Thoughts comments prayers please
I,all pull plugs after work tomorrow d see if they are wet ?
#2
You need to pressure test the cooling system. The stock gauge doesn't even move until 240F which is at the limit of what the engine can take. Replacing the seals requires an engine rebuild. You can also take an oil sample and have it tested for the presence of coolant or do a coolant hydrocarbon test.
Last edited by 9krpmrx8; 01-28-2015 at 09:42 PM.
#3
OP,
In all honesty it's not exactly easy to follow your chain of events.
From everything that i have gathered, you were losing coolant from somewhere and after your temp needle had jumped to far(many cases it's overheated before the needle moves).
You found the coolant leak was a lower Rad hose and have since fixed the issue. Well first off you need to bleed your coolant system of air and fill it properly. While your at it, i would pull the plugs and disconnect the ESS. Give it a few turns (crank the car) and see if coolant spews out of the plug holes, if so your seal has indeed failed.
If you have the ability you can pressure test the cooling system.
Even the slightest overheat can warp housings. Ask me how i know...
A coolant seal "repair" means your tearing the engine down.
Report back with your results.
Travis
In all honesty it's not exactly easy to follow your chain of events.
From everything that i have gathered, you were losing coolant from somewhere and after your temp needle had jumped to far(many cases it's overheated before the needle moves).
You found the coolant leak was a lower Rad hose and have since fixed the issue. Well first off you need to bleed your coolant system of air and fill it properly. While your at it, i would pull the plugs and disconnect the ESS. Give it a few turns (crank the car) and see if coolant spews out of the plug holes, if so your seal has indeed failed.
If you have the ability you can pressure test the cooling system.
Even the slightest overheat can warp housings. Ask me how i know...
A coolant seal "repair" means your tearing the engine down.
Report back with your results.
Travis
#5
Assuming that is the problem the only repair is to rebuild or replace the engine
As far as the OE gauge is concerned, on a dyno I've hit the high end of the needle range and not blown the coolant seals. So don't always take some of the forum folklore as concrete fact ...

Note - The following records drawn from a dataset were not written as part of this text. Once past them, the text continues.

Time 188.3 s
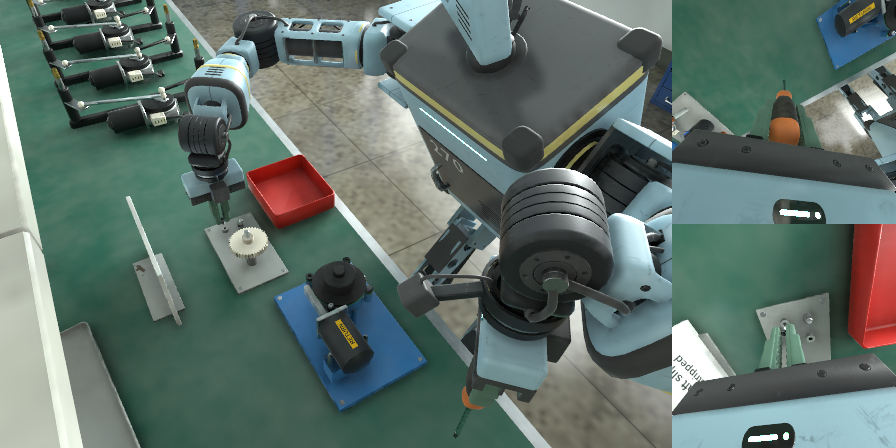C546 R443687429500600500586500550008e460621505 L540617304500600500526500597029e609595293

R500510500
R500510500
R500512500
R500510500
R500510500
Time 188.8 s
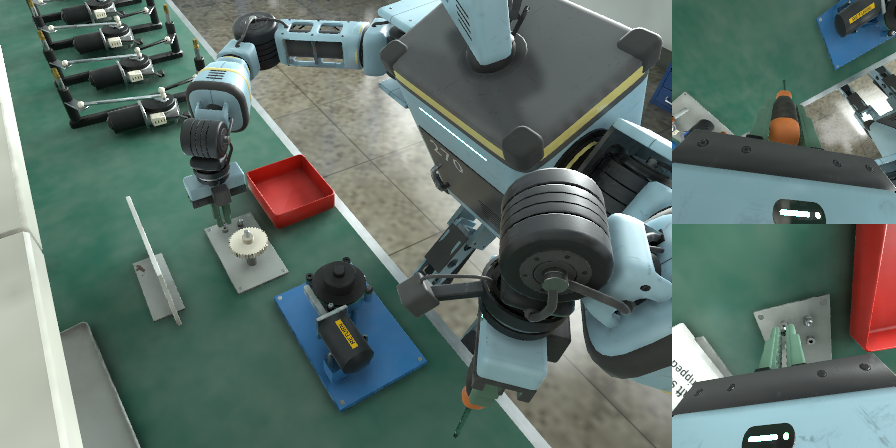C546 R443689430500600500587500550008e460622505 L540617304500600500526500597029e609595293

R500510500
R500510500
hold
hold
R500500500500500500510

As far as the OE gauge is concerned, on a dyno I've hit the high end of the needle range and not blown the coolant seals. So don't always take some of the forum folklore as concrete fact ...
#6
I pressure tested system to 15 lbs I thiink Mazda says 17 lb max ...it would not hold pressure . Lost about a lb per min . ?????? I have to take pressure test equipment back ,Ill pul plugs after I get back
#8
Yeah it doesn't take much to kill the coolant seals. Some people just get lucky and overheat without doing permanent damage. I saw one that melted the OMP lines it overheated do bad and the owner said that it "barely overheated".
#9
i did it by doing somthng very stupid ! The loud pop , Like a 22 shot going off when I put cold water into a hot engine . SO I have the stupid sign !! LOL Or God is keeping me out of a bad wreck !!

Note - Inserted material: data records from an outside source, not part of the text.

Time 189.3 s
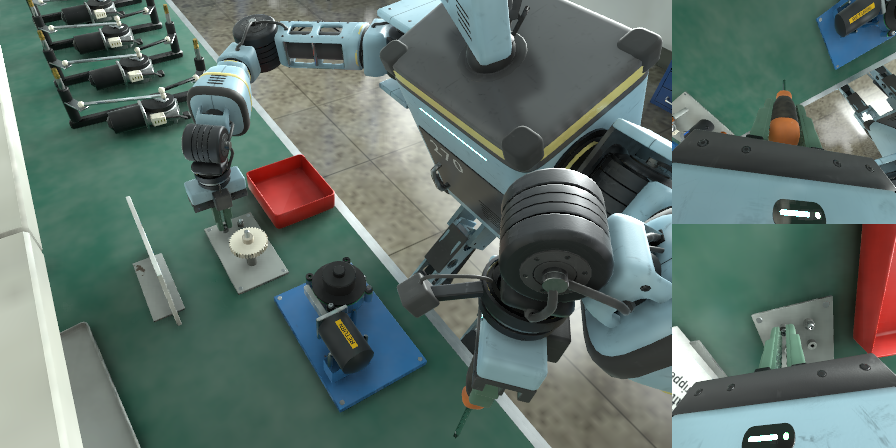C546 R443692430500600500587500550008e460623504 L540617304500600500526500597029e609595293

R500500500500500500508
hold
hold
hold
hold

Time to look for Mazda reman short block !
Time to look for Mazda reman short block !
#12
update I pulled the leading plugs. . Turned her over water shot out of both rotors . I drained coolant out , put a couple onces of oil in each rotor ,turned her over to displace water. Its going be a few days before I can pull motor.
#14
I would suggest contacting Rob @ Pineapple racing, he built my engine and it was a great process and the engine has held up well even with the turbo. Whether you use him or not you may want to consider using his heavy duty coolant seals in your rebuild.